Modello psicologico di riferimento

Il modello cognitivo – interazionista

L’approccio si inserisce all’interno delle psicologie post – moderne di cui fanno parte il costruzionismo sociale, il costruttivismo e l’approccio strategico. Tali teorie vengono accomunate da una visione pluralista dell’identità, storicamente e culturalmente collocata.
Il modello Interazionista si contraddistingue da altri approcci per il pluralismo teorico e il pragmatismo conoscitivo con cui si muove il professionista (Salvini, 1988). Lo psicologo che utilizza tale modello teorico è infatti consapevole della molteplicità dei punti di vista: molteplici possono essere le versioni di una stessa realtà, gli strumenti e le modalità per farvi fronte e, soprattutto, gli orizzonti percorribili di cambiamento. 
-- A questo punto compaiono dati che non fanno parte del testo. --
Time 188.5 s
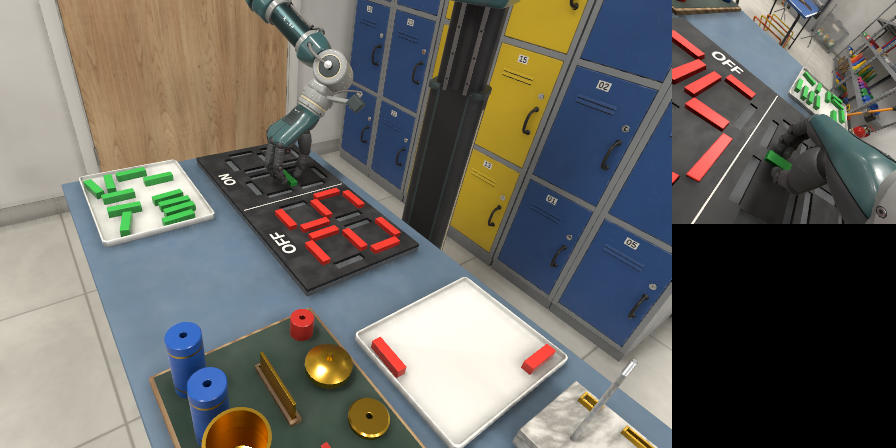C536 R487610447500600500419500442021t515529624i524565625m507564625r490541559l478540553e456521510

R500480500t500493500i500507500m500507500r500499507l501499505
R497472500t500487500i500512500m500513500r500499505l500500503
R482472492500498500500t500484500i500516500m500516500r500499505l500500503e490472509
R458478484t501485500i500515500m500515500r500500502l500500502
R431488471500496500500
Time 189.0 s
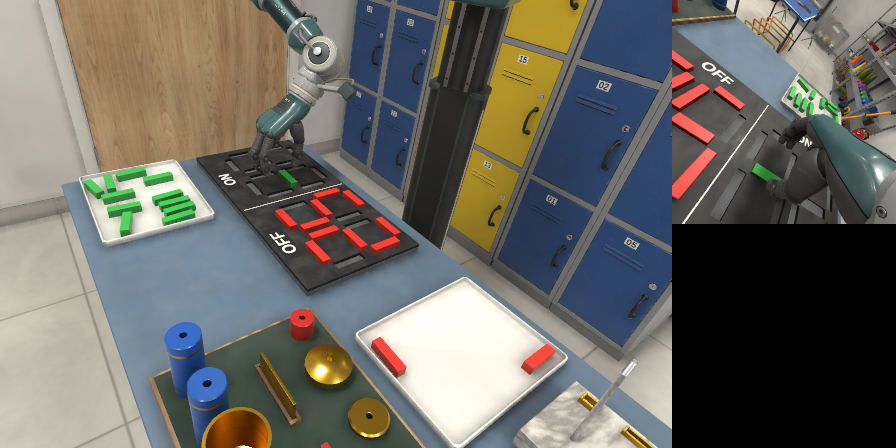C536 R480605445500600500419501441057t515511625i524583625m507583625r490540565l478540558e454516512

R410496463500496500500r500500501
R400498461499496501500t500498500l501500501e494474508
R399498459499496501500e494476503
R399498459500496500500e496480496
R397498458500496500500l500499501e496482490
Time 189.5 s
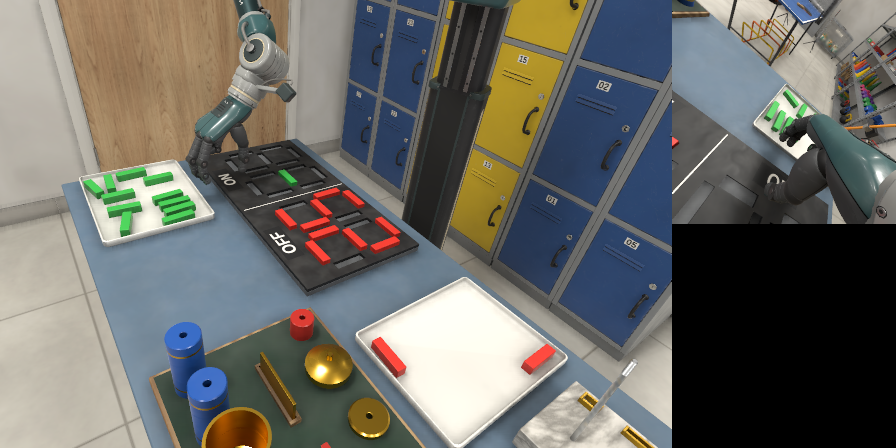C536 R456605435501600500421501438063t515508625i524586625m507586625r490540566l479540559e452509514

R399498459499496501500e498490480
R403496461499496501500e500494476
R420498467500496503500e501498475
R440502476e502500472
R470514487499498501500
Nella pratica le tecniche utilizzate sono derivate da differenti approcci in base alla persona che chiede consulenza, al problema che porta e al modo peculiare con cui questo si è costruito e viene a mantenersi. In modo pragmatico lo psicologo integra tecniche cognitive, strategiche, narrative, dialogiche, olistiche e costruttiviste.
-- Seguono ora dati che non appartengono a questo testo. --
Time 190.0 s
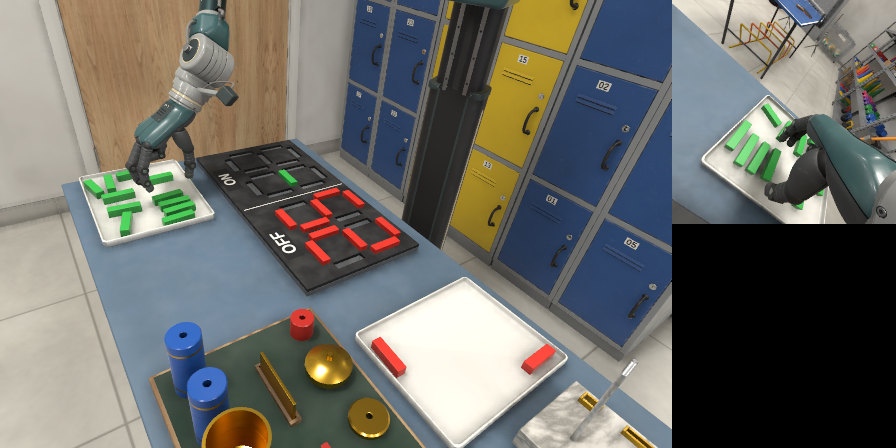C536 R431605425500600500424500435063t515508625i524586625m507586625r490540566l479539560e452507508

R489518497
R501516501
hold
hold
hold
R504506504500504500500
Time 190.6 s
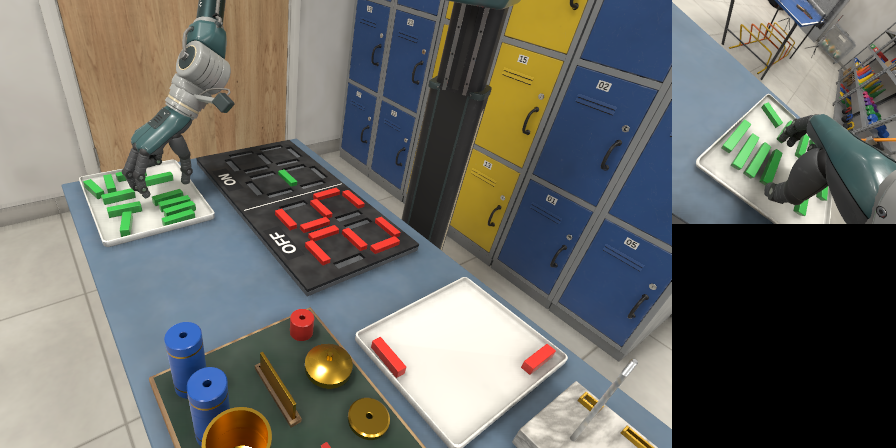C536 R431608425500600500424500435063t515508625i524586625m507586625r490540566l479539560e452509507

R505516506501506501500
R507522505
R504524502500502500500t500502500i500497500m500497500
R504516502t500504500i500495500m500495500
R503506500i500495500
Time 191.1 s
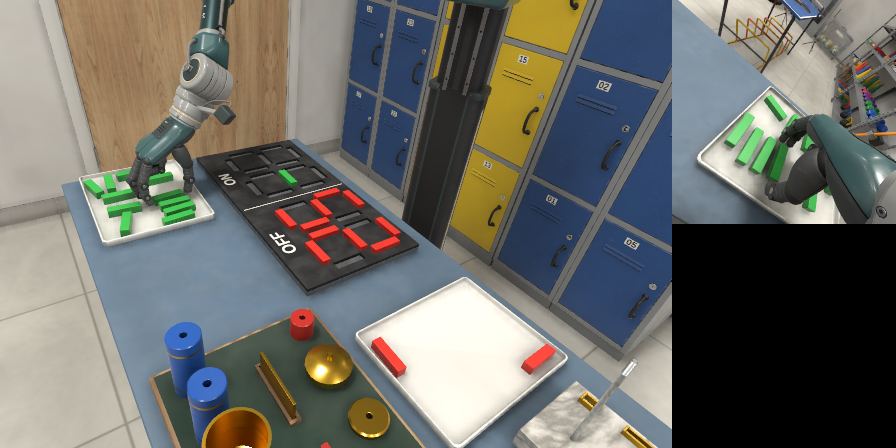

La teoria alla base interpreta i comportamenti e gli stati mentali problematici come tentativi disfunzionali di adattamento alle situazioni e ai relativi contesti di vita.
La persona che soffre è bloccata in pensieri, comportamenti e schemi mentali che la inducono a stare male, pertanto il percorso psicologico si muove nella direzione di aumentare le alternative possibili.
Il percorso psicologico, inoltre,  si articola sulla base di obiettivi concordati insieme e sono peculiari e diversi per ogni persona.
Tra i riferimenti teorici troviamo: A. Salvini, W. James, G. H. Mead e la scuola di Chicago, G. Bateson, P. Watzlawick e il gruppo di Palo Alto, la seconda cibernetica di H. Von Foerster e E. V. Glasersfeld, K. Gergen, A Schutz, J. Bruner, L. Vygotskij.

“Ciò che si crede di sapere spesso offusca ciò che si potrebbe sapere.”